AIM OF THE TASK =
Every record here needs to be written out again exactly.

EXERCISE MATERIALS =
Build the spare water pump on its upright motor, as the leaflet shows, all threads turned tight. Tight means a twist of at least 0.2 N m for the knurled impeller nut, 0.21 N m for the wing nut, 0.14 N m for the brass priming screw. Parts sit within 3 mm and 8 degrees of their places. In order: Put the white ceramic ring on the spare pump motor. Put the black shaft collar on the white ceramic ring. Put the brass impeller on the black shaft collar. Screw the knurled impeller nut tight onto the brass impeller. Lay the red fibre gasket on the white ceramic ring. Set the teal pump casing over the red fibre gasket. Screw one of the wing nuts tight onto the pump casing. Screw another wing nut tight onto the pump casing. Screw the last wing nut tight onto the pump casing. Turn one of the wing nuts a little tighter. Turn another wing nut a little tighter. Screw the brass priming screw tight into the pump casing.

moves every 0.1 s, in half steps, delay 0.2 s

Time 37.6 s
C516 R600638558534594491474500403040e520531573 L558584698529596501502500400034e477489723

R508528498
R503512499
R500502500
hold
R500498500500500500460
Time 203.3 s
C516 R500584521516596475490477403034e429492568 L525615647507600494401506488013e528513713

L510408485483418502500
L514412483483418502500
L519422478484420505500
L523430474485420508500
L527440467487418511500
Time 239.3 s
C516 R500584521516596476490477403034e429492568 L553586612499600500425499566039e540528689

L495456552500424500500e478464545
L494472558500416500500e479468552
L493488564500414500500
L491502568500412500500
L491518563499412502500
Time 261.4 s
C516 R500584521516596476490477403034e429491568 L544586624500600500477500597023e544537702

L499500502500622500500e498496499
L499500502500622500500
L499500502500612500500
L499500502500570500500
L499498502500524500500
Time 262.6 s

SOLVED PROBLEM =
Build the spare water pump on its upright motor, as the leaflet shows, all threads turned tight. Tight means a twist of at least 0.2 N m for the knurled impeller nut, 0.21 N m for the wing nut, 0.14 N m for the brass priming screw. Parts sit within 3 mm and 8 degrees of their places. In order: Put the white ceramic ring on the spare pump motor. Put the black shaft collar on the white ceramic ring. Put the brass impeller on the black shaft collar. Screw the knurled impeller nut tight onto the brass impeller. Lay the red fibre gasket on the white ceramic ring. Set the teal pump casing over the red fibre gasket. Screw one of the wing nuts tight onto the pump casing. Screw another wing nut tight onto the pump casing. Screw the last wing nut tight onto the pump casing. Turn one of the wing nuts a little tighter. Turn another wing nut a little tighter. Screw the brass priming screw tight into the pump casing.

moves every 0.1 s, in half steps, delay 0.2 s

Time 37.6 s
C516 R600638558534594491474500403040e520531573 L558584698529596501502500400034e477489723

R508528498
R503512499
R500502500
hold
R500498500500500500460
Time 203.3 s
C516 R500584521516596475490477403034e429492568 L525615647507600494401506488013e528513713

L510408485483418502500
L514412483483418502500
L519422478484420505500
L523430474485420508500
L527440467487418511500
Time 239.3 s
C516 R500584521516596476490477403034e429492568 L553586612499600500425499566039e540528689

L495456552500424500500e478464545
L494472558500416500500e479468552
L493488564500414500500
L491502568500412500500
L491518563499412502500
Time 261.4 s
C516 R500584521516596476490477403034e429491568 L544586624500600500477500597023e544537702

L499500502500622500500e498496499
L499500502500622500500
L499500502500612500500
L499500502500570500500
L499498502500524500500
Time 262.6 s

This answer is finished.